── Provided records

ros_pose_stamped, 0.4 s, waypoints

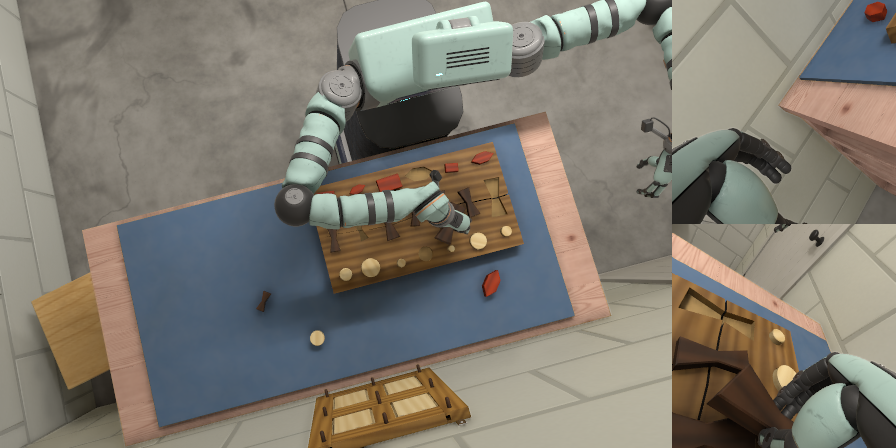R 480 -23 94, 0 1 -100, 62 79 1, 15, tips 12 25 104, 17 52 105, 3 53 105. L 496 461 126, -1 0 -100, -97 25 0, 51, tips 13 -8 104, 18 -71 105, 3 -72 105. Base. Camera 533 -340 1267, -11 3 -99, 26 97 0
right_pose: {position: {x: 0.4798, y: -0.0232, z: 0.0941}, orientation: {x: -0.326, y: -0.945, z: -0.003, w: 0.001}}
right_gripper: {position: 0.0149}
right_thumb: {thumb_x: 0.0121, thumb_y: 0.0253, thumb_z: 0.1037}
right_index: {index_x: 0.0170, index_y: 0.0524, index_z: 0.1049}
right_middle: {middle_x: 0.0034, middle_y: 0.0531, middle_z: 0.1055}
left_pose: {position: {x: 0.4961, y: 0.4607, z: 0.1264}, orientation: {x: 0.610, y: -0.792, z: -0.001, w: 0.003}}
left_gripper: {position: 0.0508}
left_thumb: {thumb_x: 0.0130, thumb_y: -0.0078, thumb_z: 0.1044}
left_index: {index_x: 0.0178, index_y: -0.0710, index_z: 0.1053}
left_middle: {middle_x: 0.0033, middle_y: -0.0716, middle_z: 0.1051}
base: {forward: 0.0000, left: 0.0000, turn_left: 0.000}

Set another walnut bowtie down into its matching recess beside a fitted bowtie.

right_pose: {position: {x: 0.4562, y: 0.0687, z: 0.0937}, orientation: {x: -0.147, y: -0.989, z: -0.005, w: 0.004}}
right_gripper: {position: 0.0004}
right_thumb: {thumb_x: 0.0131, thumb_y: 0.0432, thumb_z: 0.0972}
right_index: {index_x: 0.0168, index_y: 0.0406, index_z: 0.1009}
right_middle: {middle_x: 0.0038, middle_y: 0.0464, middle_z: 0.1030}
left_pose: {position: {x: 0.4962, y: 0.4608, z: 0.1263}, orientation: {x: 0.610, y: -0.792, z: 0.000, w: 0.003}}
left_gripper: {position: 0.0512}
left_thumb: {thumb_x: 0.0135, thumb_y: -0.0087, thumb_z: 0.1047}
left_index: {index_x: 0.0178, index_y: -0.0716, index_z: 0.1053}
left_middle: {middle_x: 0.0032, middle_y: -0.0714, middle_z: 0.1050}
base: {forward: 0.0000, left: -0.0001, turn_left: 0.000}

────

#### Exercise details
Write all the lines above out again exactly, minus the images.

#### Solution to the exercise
ros_pose_stamped, 0.4 s, waypoints

R 480 -23 94, 0 1 -100, 62 79 1, 15, tips 12 25 104, 17 52 105, 3 53 105. L 496 461 126, -1 0 -100, -97 25 0, 51, tips 13 -8 104, 18 -71 105, 3 -72 105. Base. Camera 533 -340 1267, -11 3 -99, 26 97 0
right_pose: {position: {x: 0.4798, y: -0.0232, z: 0.0941}, orientation: {x: -0.326, y: -0.945, z: -0.003, w: 0.001}}
right_gripper: {position: 0.0149}
right_thumb: {thumb_x: 0.0121, thumb_y: 0.0253, thumb_z: 0.1037}
right_index: {index_x: 0.0170, index_y: 0.0524, index_z: 0.1049}
right_middle: {middle_x: 0.0034, middle_y: 0.0531, middle_z: 0.1055}
left_pose: {position: {x: 0.4961, y: 0.4607, z: 0.1264}, orientation: {x: 0.610, y: -0.792, z: -0.001, w: 0.003}}
left_gripper: {position: 0.0508}
left_thumb: {thumb_x: 0.0130, thumb_y: -0.0078, thumb_z: 0.1044}
left_index: {index_x: 0.0178, index_y: -0.0710, index_z: 0.1053}
left_middle: {middle_x: 0.0033, middle_y: -0.0716, middle_z: 0.1051}
base: {forward: 0.0000, left: 0.0000, turn_left: 0.000}

Set another walnut bowtie down into its matching recess beside a fitted bowtie.

right_pose: {position: {x: 0.4562, y: 0.0687, z: 0.0937}, orientation: {x: -0.147, y: -0.989, z: -0.005, w: 0.004}}
right_gripper: {position: 0.0004}
right_thumb: {thumb_x: 0.0131, thumb_y: 0.0432, thumb_z: 0.0972}
right_index: {index_x: 0.0168, index_y: 0.0406, index_z: 0.1009}
right_middle: {middle_x: 0.0038, middle_y: 0.0464, middle_z: 0.1030}
left_pose: {position: {x: 0.4962, y: 0.4608, z: 0.1263}, orientation: {x: 0.610, y: -0.792, z: 0.000, w: 0.003}}
left_gripper: {position: 0.0512}
left_thumb: {thumb_x: 0.0135, thumb_y: -0.0087, thumb_z: 0.1047}
left_index: {index_x: 0.0178, index_y: -0.0716, index_z: 0.1053}
left_middle: {middle_x: 0.0032, middle_y: -0.0714, middle_z: 0.1050}
base: {forward: 0.0000, left: -0.0001, turn_left: 0.000}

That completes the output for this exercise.